陸老夫人吩咐鐘嬸:“晚上多煲點湯,旎歌太瘦了,好好給她補補。”
鐘嬸哎了聲,便進廚房忙碌起來。
又過了許久,陸宴嶺才帶著人從樓上下來。
他衣裝筆挺一絲不茍,神色晏然自若,仿佛就只是帶著人上樓參觀了一圈下來。
而走在他身后的趙旎歌卻不自在地勾著耳邊碎發,臉頰耳后還有尚未退卻的可疑紅暈。
坐在客廳喝茶逗貓的陸夫人見他們下來,笑著招手:“旎歌,快過來吃茶點。”
陸宴嶺卻一把攥住身后女人的手,說:“不吃了,我帶她去湖邊逛逛。”
趙旎歌也趕緊說:“伯母,我一會兒再回來陪您喝茶。”
說完,她趕緊小跑幾步,跟在陸宴嶺身邊往外走。
生怕被老太太看出什么異樣來。
趙旎歌見男人一副氣定神閑的模樣,有點羞惱地擰了他胳膊一把。
但陸宴嶺那一身硬邦邦的肌肉她擰著反而手疼,只能氣得打他。
陸宴嶺嘴角愉悅輕掀,把她的小手握在掌心捏了捏t。
陸老夫人在屋子里見了,也滿意點頭。
嗯,瞧兩人這黏糊勁兒,看來得趕緊把日子定一定了。
第66章 戒指
陸宴嶺帶著趙旎歌出去時,在外面草坪的亭中看到陸老爺子和陸和泰大哥坐在那兒下棋聊天。
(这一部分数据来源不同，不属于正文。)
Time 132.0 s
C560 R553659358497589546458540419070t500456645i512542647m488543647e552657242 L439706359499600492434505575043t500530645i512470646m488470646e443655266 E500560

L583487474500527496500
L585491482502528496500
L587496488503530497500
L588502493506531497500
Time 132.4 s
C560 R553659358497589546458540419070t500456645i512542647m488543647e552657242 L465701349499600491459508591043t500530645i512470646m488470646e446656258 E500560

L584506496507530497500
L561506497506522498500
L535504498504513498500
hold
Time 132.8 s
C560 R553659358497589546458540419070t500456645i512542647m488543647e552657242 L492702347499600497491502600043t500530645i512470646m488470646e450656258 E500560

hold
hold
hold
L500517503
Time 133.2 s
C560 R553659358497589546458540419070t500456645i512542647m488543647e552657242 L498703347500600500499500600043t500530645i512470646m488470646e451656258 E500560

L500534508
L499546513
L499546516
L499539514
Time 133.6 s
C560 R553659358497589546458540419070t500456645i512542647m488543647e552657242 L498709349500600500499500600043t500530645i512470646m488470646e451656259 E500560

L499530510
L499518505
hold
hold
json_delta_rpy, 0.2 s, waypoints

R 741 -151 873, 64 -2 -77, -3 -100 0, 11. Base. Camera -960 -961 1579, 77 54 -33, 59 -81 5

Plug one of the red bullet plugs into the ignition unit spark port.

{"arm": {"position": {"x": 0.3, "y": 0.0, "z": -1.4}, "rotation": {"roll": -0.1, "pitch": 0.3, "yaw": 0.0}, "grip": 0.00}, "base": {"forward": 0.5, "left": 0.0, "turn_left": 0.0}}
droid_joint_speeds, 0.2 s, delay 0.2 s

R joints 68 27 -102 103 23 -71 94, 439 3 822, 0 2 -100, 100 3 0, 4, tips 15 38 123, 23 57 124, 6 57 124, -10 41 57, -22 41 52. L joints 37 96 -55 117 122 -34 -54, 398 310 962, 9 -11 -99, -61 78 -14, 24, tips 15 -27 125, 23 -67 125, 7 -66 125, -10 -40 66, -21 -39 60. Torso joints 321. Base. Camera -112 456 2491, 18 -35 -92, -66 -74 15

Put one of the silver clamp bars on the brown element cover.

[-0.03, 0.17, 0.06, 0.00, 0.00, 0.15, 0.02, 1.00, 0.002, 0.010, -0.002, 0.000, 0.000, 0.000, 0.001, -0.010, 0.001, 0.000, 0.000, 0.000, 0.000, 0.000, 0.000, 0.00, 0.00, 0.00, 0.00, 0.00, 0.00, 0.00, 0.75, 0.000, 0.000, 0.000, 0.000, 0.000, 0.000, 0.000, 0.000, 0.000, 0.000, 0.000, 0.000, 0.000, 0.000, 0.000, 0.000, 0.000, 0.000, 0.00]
老爺子年輕時打了半輩子仗,現在老了退休,也喜歡沒事兒下下象棋。
但陸和泰哪兒是老爺子的對手,棋局過半就被殺得片甲不留,見到陸宴嶺出來,連忙搬救兵:“宴嶺,你來陪爸下兩局。”
陸宴嶺看了看腕表,便帶著趙旎歌過去。